Wspólna wędrówka

W czterdzieści lat po Szmaciarzach i bohaterach, pierwszej książce krytycznej Jacka Łukasiewicza, ukazał się nowy zbiór jego szkiców.

11.01.2004

Czyta się kilka minut

Literatura powstaje w towarzystwie krytyków. Ich obecność stała się od dawna nieodłączną częścią społecznego funkcjonowania literatury. Akademickie, a zwłaszcza medialne instytucje krytyki mają coraz większy wpływ na rynkową pozycję książki.

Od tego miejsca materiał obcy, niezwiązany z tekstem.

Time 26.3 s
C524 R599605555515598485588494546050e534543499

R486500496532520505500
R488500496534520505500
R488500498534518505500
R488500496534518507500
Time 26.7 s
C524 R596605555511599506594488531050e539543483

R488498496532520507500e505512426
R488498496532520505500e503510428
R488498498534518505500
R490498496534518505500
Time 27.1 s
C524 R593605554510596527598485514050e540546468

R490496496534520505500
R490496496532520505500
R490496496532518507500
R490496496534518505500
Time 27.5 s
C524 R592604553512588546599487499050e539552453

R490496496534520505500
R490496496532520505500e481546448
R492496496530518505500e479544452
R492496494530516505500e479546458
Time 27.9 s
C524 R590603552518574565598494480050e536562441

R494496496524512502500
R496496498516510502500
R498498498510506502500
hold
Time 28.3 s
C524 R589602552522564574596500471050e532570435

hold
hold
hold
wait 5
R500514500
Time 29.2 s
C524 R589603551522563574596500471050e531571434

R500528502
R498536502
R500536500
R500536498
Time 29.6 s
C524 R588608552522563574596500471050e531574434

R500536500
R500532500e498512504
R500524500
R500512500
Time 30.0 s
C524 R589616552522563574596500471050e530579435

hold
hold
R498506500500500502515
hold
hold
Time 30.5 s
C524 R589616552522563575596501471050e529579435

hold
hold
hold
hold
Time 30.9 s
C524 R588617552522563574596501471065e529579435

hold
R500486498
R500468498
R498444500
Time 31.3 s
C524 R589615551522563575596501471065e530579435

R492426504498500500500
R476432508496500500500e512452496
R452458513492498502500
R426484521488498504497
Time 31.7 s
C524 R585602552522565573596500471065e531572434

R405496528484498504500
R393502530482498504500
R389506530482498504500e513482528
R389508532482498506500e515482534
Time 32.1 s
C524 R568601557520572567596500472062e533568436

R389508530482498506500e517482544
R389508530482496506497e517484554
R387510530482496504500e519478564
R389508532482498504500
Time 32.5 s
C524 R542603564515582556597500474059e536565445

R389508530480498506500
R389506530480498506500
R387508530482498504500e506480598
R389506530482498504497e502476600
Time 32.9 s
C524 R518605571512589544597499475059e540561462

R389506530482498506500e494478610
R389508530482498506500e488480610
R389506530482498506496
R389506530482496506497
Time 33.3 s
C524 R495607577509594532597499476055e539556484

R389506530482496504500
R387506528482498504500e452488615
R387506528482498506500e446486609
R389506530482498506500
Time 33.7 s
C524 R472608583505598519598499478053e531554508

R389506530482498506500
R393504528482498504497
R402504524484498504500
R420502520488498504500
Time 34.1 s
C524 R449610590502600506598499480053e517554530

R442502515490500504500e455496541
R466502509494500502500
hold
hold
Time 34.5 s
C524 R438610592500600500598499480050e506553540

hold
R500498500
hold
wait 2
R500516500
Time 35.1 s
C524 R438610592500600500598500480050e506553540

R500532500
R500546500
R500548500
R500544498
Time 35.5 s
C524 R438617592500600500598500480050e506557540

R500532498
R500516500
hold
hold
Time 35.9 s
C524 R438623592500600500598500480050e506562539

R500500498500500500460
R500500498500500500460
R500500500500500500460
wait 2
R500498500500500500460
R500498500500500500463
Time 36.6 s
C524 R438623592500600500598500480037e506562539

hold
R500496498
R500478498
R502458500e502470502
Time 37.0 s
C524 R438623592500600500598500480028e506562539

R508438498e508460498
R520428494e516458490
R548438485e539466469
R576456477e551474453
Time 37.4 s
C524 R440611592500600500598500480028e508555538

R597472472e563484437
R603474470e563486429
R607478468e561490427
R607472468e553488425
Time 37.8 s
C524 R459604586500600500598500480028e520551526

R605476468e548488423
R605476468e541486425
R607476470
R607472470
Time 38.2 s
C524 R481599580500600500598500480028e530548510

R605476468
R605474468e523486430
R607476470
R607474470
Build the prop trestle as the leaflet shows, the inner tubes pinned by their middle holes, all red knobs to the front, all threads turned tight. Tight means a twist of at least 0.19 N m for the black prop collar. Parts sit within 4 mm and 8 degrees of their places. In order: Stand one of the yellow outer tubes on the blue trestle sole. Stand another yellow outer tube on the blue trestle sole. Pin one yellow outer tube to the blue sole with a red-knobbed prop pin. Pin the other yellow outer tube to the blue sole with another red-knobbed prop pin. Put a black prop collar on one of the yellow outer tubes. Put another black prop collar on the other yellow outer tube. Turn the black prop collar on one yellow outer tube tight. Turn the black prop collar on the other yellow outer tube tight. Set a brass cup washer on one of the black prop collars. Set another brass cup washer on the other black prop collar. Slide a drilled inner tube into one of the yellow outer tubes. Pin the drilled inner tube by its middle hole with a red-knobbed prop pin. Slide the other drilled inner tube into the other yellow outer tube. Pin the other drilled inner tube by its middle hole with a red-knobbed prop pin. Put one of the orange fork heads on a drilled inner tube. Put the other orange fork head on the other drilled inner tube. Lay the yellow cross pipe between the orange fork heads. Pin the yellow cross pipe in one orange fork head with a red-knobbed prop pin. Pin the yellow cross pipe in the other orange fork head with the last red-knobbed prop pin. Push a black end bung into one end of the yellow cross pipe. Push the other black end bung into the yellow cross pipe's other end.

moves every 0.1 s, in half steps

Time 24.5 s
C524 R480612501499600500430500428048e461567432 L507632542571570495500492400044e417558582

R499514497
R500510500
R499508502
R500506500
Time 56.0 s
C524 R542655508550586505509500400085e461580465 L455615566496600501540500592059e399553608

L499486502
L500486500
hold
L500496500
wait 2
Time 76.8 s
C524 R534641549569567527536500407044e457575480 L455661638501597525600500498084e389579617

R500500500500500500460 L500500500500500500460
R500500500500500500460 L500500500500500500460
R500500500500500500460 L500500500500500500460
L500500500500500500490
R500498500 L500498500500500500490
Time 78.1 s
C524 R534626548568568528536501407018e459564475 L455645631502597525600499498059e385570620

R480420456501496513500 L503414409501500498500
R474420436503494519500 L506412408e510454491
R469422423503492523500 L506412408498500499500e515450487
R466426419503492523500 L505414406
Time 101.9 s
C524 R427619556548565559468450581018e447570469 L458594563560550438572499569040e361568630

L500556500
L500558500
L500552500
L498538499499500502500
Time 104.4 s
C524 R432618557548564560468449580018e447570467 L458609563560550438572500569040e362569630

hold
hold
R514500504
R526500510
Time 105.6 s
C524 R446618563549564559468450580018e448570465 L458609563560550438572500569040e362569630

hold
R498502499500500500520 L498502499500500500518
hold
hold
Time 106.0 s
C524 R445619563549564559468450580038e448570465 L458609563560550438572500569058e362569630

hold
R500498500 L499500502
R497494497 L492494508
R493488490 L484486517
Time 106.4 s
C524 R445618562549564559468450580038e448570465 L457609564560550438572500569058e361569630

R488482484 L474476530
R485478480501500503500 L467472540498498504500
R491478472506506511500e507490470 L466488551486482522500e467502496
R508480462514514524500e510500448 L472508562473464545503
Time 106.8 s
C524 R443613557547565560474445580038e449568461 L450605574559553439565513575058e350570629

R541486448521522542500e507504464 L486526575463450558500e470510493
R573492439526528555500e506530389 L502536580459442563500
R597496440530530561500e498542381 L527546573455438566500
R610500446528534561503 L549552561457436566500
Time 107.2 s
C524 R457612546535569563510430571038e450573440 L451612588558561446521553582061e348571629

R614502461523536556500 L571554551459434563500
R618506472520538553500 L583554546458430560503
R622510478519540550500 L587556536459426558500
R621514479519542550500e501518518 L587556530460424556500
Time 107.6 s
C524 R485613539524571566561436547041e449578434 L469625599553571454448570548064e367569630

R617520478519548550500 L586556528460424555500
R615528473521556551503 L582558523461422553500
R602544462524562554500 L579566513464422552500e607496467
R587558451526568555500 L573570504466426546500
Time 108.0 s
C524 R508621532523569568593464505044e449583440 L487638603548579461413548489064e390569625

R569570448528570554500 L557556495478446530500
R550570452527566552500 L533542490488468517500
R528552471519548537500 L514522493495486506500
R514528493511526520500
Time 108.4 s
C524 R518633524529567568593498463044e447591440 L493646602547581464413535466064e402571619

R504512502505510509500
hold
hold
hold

Nie można też lekceważyć wpływu krytyki na proces tworzenia, tak debiutantów, jak i - świadomych koniunktur - doświadczonych autorów. Krytycy są zwykle pierwszymi odbiorcami nowego dzieła, a ich wypowiedzi tworzą pierwszą warstwę interpretacyjnej i wartościującej “otuliny", w jakiej utwór zjawia się czytelnikom. Antologie z cyklu “pisarz w oczach krytyki" są świadectwem wspólnej wędrówki. A gdyby tak odwrócić punkt widzenia i zapytać, jak się pisze w towarzystwie krytyków? Rozsiane uwagi o krytykach znajdziemy niemal u wszystkich pisarzy z Gombrowiczem na czele.

Przestrzeń przyjaciół

Pretekstem dla podobnych myśli jest najnowsza książka Jacka Łukasiewicza “Ruchome cele" - zbiór szkiców o literaturze najnowszej. Gdyby chcieć zapytać autorów, co sądzą o swoim krytyku, byłby z tym spory kłopot. W samych latach 90. było ich co najmniej pięćdziesięciu. Czterdzieści krótkich rozdziałów dotyczy twórczości powstałej między rokiem 1989 a 2001; dwiema datami historii politycznej, którymi pewnie będzie się mierzyć także okresy historii literatury. Liczba rozdziałów jest z kolei sygnaturą prywatnej historii autora. “Ruchome cele" zamykają czterdziestolecie krytycznoliterackiej działalności Jacka Łukasiewicza, zapoczątkowanej klasyczną już książką “Szmaciarze i bohaterowie".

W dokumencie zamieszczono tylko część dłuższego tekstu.